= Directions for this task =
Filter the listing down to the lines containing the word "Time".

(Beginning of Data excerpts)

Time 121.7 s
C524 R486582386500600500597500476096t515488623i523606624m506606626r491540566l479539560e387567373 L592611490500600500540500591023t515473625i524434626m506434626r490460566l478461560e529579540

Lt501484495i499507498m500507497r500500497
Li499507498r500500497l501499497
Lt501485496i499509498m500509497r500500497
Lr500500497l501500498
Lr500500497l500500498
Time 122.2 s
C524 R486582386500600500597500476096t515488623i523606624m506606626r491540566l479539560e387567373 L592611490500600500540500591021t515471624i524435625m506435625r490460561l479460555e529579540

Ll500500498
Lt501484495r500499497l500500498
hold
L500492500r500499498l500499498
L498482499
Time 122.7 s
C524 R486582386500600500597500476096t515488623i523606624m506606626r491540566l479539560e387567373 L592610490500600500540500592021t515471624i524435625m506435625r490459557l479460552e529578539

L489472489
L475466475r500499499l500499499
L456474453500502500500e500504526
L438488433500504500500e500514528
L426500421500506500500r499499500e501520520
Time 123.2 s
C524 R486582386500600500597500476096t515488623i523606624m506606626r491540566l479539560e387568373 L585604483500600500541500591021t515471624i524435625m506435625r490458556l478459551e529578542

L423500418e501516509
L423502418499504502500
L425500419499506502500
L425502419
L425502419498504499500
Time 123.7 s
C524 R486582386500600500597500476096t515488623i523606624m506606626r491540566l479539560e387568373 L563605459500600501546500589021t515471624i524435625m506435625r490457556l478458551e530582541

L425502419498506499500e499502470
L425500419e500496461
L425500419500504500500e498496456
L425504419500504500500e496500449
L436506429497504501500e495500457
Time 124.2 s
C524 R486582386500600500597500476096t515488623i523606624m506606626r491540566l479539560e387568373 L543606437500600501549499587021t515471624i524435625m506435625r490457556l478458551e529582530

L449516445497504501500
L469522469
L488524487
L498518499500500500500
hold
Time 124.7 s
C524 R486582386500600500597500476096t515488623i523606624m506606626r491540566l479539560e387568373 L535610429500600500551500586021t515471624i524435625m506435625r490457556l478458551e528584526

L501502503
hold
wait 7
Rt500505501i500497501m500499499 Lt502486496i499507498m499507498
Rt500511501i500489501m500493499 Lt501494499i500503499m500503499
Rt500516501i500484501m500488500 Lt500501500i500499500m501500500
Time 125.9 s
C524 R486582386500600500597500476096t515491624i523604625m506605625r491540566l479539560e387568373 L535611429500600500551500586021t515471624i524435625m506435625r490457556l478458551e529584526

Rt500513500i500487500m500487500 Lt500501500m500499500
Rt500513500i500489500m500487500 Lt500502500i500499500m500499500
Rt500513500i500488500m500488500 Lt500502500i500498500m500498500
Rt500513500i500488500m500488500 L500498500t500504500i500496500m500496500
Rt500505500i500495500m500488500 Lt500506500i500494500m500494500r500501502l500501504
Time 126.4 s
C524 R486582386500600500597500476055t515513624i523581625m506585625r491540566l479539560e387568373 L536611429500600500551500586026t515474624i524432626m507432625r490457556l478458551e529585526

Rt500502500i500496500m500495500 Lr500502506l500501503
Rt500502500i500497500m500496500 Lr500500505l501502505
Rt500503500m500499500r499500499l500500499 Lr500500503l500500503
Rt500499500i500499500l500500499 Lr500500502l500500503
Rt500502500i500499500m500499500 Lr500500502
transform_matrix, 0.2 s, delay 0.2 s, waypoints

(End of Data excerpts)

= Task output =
Time 121.7 s
Time 122.2 s
Time 122.7 s
Time 123.2 s
Time 123.7 s
Time 124.2 s
Time 124.7 s
Time 125.9 s
Time 126.4 s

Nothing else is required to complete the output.